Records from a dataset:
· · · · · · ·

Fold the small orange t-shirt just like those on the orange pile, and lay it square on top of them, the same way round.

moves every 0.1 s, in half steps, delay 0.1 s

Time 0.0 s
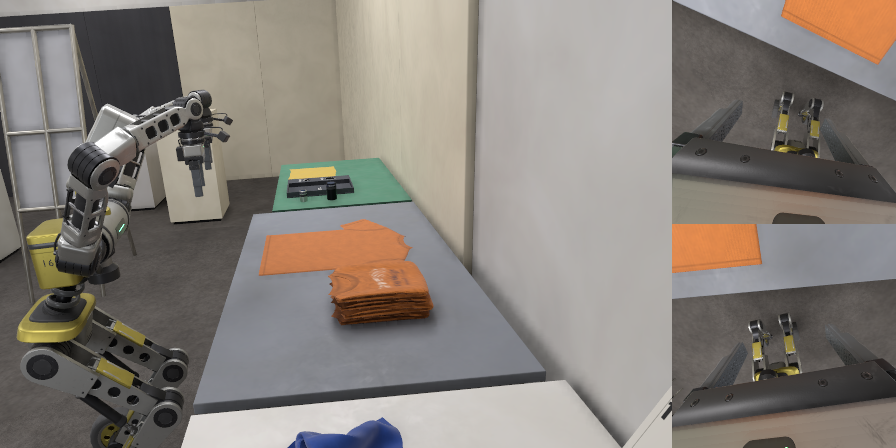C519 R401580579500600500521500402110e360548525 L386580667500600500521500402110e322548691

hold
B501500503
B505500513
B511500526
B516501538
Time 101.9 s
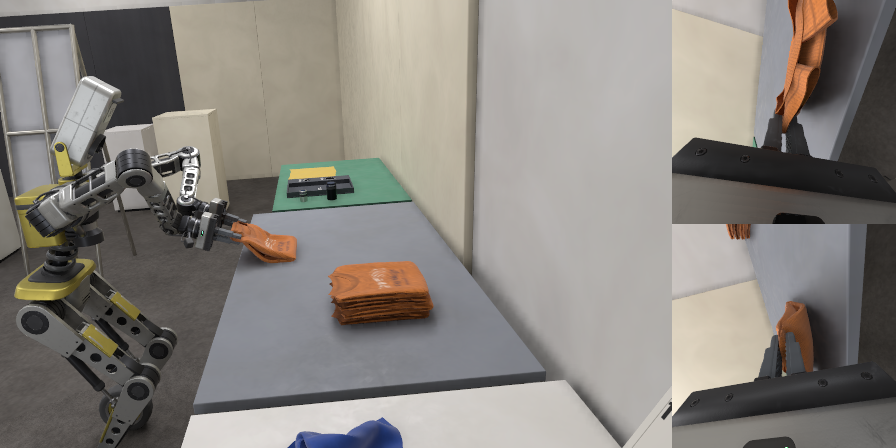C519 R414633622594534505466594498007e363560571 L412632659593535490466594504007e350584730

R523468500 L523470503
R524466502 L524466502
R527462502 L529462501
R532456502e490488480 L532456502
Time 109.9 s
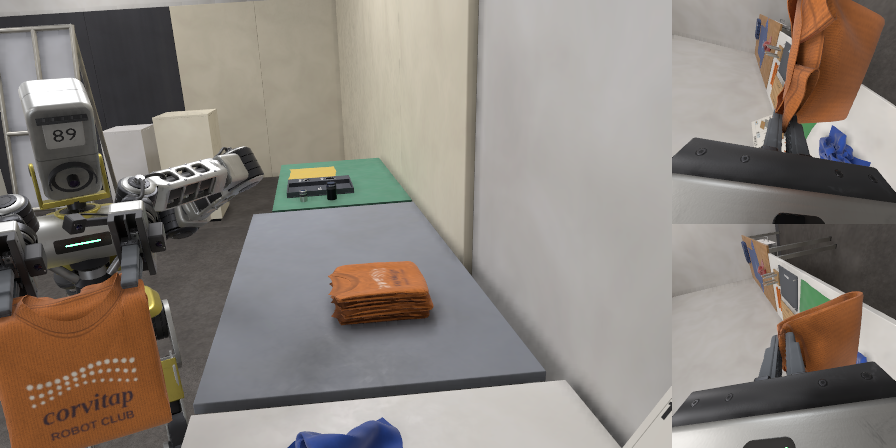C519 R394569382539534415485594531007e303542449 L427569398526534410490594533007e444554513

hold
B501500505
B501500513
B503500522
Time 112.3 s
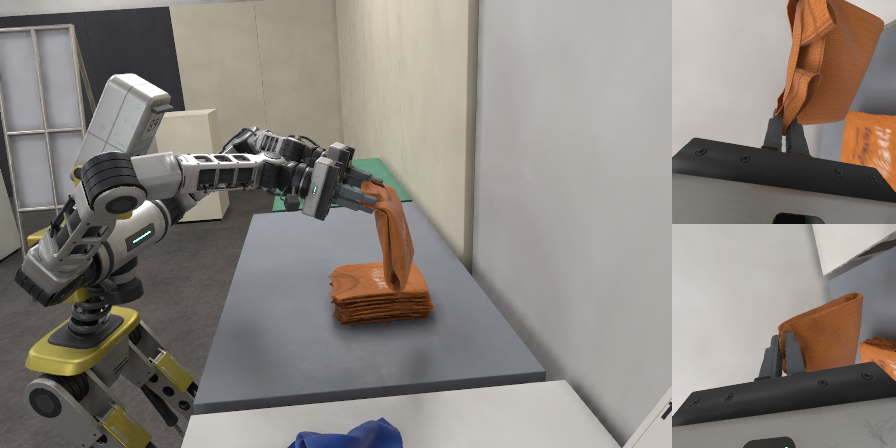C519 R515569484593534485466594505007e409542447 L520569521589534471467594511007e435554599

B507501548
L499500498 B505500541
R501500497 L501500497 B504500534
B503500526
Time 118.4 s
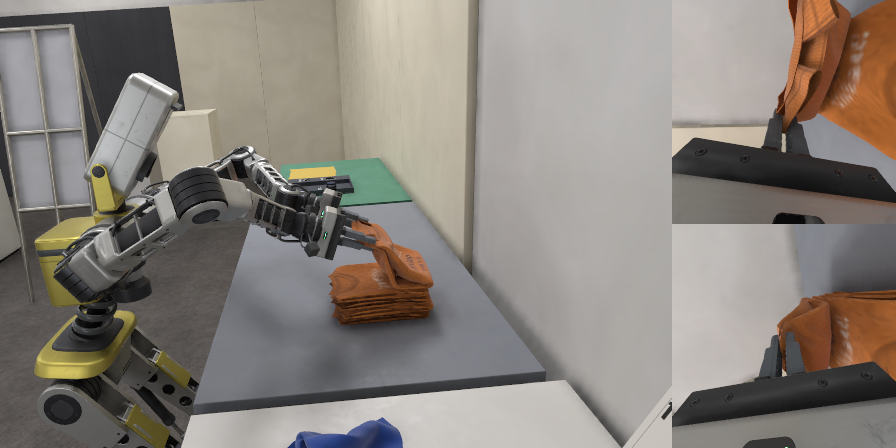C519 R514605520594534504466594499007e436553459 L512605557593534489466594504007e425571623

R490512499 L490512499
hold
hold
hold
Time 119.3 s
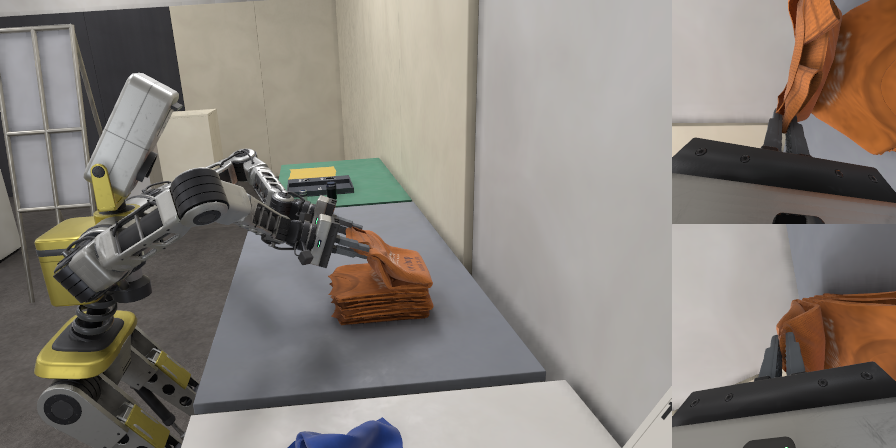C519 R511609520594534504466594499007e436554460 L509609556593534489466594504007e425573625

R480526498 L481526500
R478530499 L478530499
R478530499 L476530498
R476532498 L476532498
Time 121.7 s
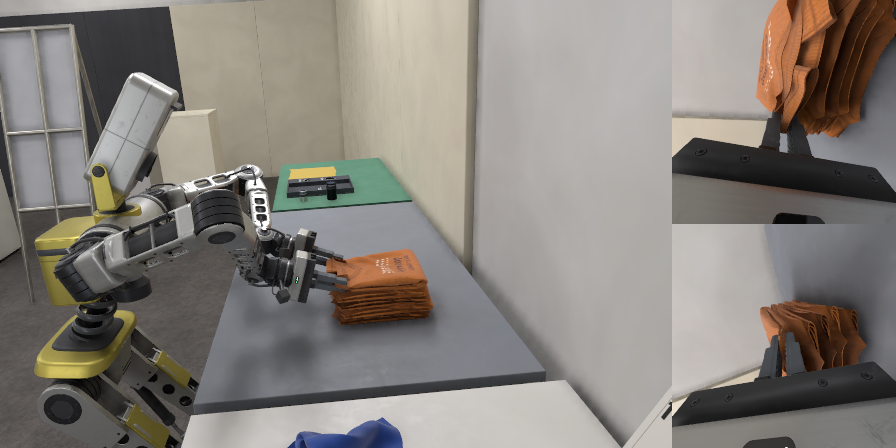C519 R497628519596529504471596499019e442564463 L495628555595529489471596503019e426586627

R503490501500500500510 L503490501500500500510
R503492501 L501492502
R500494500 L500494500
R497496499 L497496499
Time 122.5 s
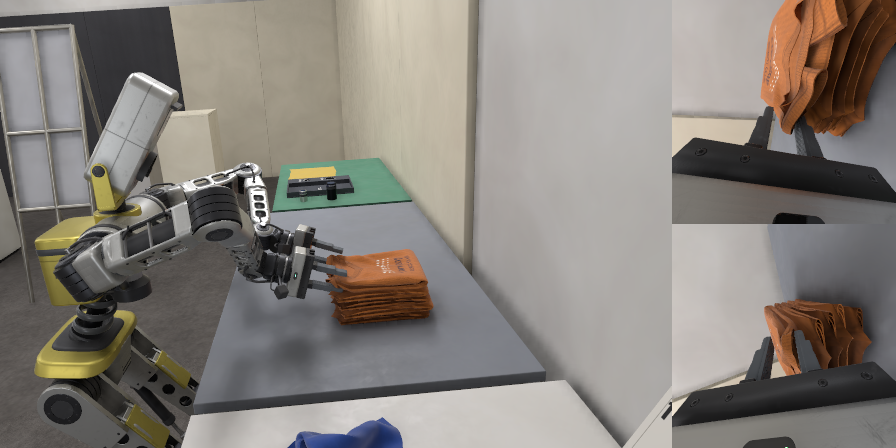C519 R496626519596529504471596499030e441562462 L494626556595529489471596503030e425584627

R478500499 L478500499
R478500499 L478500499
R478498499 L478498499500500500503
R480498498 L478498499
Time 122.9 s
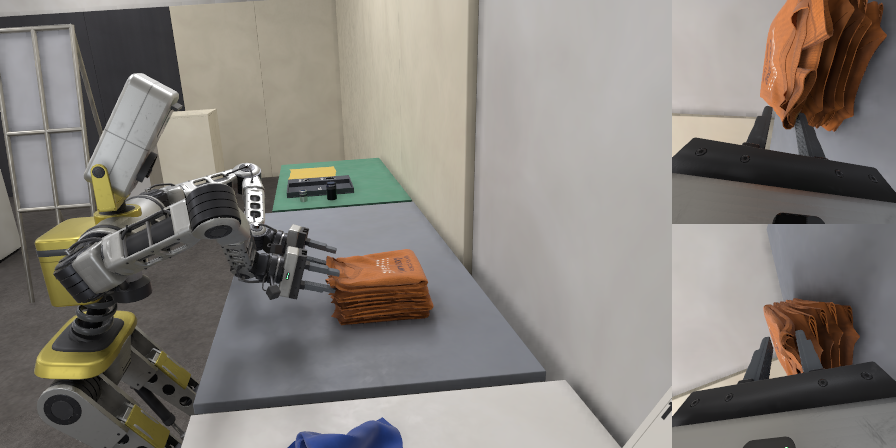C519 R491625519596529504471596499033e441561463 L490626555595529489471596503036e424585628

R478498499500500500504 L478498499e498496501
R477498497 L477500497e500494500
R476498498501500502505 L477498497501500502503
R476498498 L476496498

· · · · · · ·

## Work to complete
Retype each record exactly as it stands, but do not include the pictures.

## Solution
Fold the small orange t-shirt just like those on the orange pile, and lay it square on top of them, the same way round.

moves every 0.1 s, in half steps, delay 0.1 s

Time 0.0 s
C519 R401580579500600500521500402110e360548525 L386580667500600500521500402110e322548691

hold
B501500503
B505500513
B511500526
B516501538
Time 101.9 s
C519 R414633622594534505466594498007e363560571 L412632659593535490466594504007e350584730

R523468500 L523470503
R524466502 L524466502
R527462502 L529462501
R532456502e490488480 L532456502
Time 109.9 s
C519 R394569382539534415485594531007e303542449 L427569398526534410490594533007e444554513

hold
B501500505
B501500513
B503500522
Time 112.3 s
C519 R515569484593534485466594505007e409542447 L520569521589534471467594511007e435554599

B507501548
L499500498 B505500541
R501500497 L501500497 B504500534
B503500526
Time 118.4 s
C519 R514605520594534504466594499007e436553459 L512605557593534489466594504007e425571623

R490512499 L490512499
hold
hold
hold
Time 119.3 s
C519 R511609520594534504466594499007e436554460 L509609556593534489466594504007e425573625

R480526498 L481526500
R478530499 L478530499
R478530499 L476530498
R476532498 L476532498
Time 121.7 s
C519 R497628519596529504471596499019e442564463 L495628555595529489471596503019e426586627

R503490501500500500510 L503490501500500500510
R503492501 L501492502
R500494500 L500494500
R497496499 L497496499
Time 122.5 s
C519 R496626519596529504471596499030e441562462 L494626556595529489471596503030e425584627

R478500499 L478500499
R478500499 L478500499
R478498499 L478498499500500500503
R480498498 L478498499
Time 122.9 s
C519 R491625519596529504471596499033e441561463 L490626555595529489471596503036e424585628

R478498499500500500504 L478498499e498496501
R477498497 L477500497e500494500
R476498498501500502505 L477498497501500502503
R476498498 L476496498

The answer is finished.